The Norman Transcript
NORMAN — By all accounts Rennie Cook was living the dream. He was swimming in the upper management track in the University of Oklahoma’s staff pool, moving up to head Alumni Affairs after working directly with students since he was also an undergraduate.
On campus, he earned bachelors and masters degrees. Doctoral candidate. Loving, supportive wife. Two young daughters. At OU, his jobs had ranged from tour guide to vice president.
He left it all to join the Journey Church pastoral team, working in the growing Norman church’s operations.
“It was hard to leave but it’s God’s plan. I had a dream job and the best boss in the world but I had to follow my heart,” he said. “I don’t want to live a life where there are any regrets. There’s nothing wrong with being comfortable but sometimes you have to step out.”
Recently, he made another leap of faith. He left the Journey Church team to start his own business, Triumph Team LLC, coaching, consulting and training individuals and businesses to reach their full potential in life.

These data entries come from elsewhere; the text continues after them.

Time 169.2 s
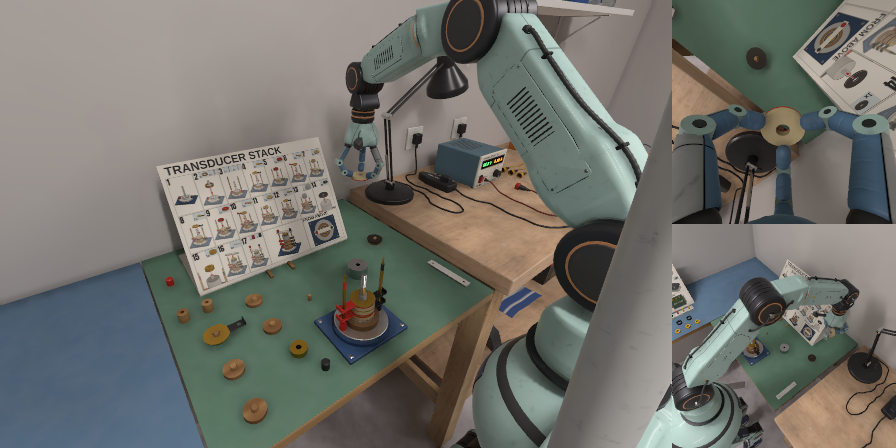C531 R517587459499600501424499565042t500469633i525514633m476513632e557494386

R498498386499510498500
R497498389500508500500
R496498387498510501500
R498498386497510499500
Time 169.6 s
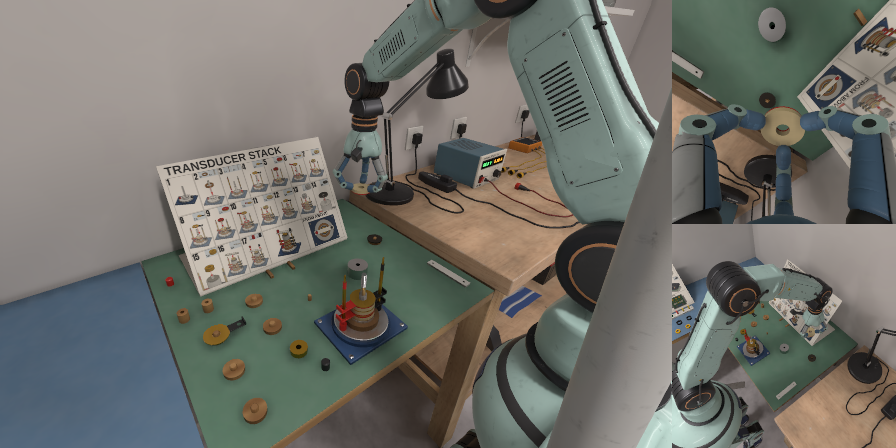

“Nothing we do is cookie cutter,” Cook said. “It’s all tailored to the individual or the team.”
He is certified by the John Maxwell group which teaches leadership, communications, conflict avoidance, mediation, training and development.
So far, Cook has worked with individuals, couples, small and large companies. “No two days are ever alike,” he said. He and his wife, Stacy, are also working to start a non-profit arm that works with churches.
Triumph Team Ministries hopes to consult with churches and develop trusted fundraising plans and better operations to increase overall credibility in a ministry.
At OU, Cook wore a variety of hats. He worked in Student Life and Student Affairs on the Norman and HSC campuses before President David Boren tapped him to head the Alumni Association. It was a big chore developing campaigns and communicating with the worldwide Sooner Nation.
“I discovered a lot about myself at OU. I loved my bosses and my job but what I really loved was watching people succeed. Seeing them come in as shy freshmen and leave with all the confidence in the world,” he said. “Empowering people is really powerful.”
He sees so many people afflicted by “recliner rot” with a shelf full of dreams nearby that they dust off every few years but never embrace.
“I tell people to focus on living a life of significance. That’s what I’m all about and what I want for others.”